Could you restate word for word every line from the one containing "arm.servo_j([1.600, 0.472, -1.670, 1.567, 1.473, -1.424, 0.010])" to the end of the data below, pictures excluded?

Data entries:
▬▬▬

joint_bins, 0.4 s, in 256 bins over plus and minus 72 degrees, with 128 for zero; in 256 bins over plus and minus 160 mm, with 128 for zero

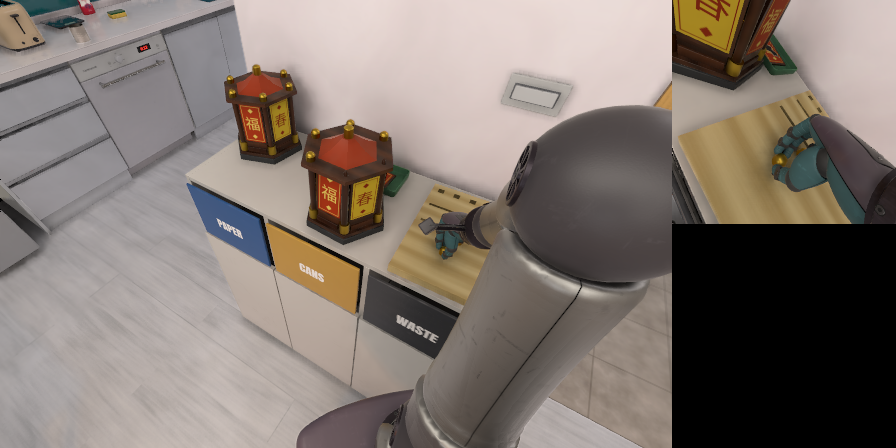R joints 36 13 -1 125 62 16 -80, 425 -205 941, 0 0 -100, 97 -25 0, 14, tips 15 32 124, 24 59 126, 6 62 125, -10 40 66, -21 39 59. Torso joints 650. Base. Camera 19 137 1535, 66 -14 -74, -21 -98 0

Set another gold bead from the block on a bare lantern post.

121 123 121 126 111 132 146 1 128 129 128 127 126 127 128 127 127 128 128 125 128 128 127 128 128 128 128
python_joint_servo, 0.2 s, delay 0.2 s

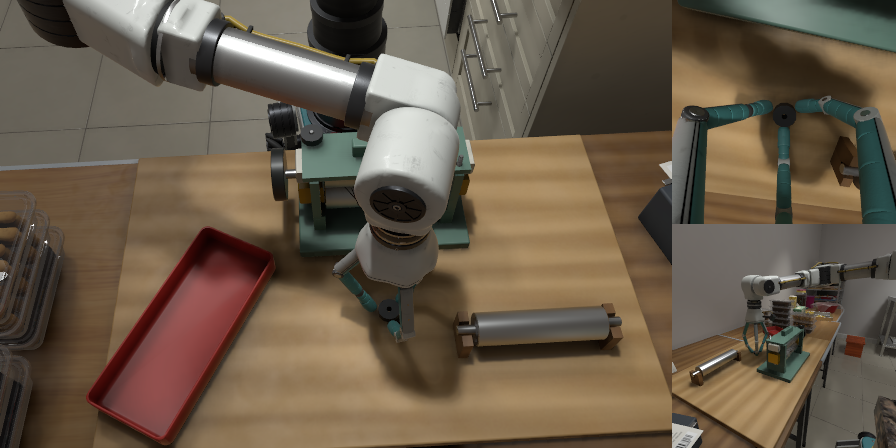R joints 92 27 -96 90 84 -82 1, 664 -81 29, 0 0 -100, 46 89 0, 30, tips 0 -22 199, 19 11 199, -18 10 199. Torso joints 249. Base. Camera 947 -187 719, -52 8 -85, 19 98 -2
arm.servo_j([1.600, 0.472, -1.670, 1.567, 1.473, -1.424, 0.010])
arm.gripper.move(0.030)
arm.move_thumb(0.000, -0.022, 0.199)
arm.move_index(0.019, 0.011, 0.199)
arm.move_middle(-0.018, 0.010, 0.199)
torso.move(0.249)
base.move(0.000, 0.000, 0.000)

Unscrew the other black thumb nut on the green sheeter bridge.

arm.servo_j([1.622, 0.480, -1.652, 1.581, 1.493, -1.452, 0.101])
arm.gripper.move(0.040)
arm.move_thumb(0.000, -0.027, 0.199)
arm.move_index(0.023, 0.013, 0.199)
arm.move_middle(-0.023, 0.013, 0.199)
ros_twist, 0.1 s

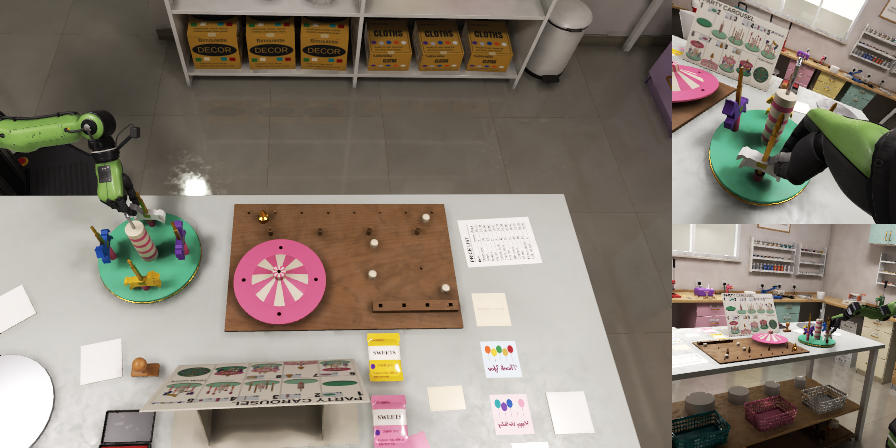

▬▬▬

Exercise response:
arm.servo_j([1.600, 0.472, -1.670, 1.567, 1.473, -1.424, 0.010])
arm.gripper.move(0.030)
arm.move_thumb(0.000, -0.022, 0.199)
arm.move_index(0.019, 0.011, 0.199)
arm.move_middle(-0.018, 0.010, 0.199)
torso.move(0.249)
base.move(0.000, 0.000, 0.000)

Unscrew the other black thumb nut on the green sheeter bridge.

arm.servo_j([1.622, 0.480, -1.652, 1.581, 1.493, -1.452, 0.101])
arm.gripper.move(0.040)
arm.move_thumb(0.000, -0.027, 0.199)
arm.move_index(0.023, 0.013, 0.199)
arm.move_middle(-0.023, 0.013, 0.199)
ros_twist, 0.1 s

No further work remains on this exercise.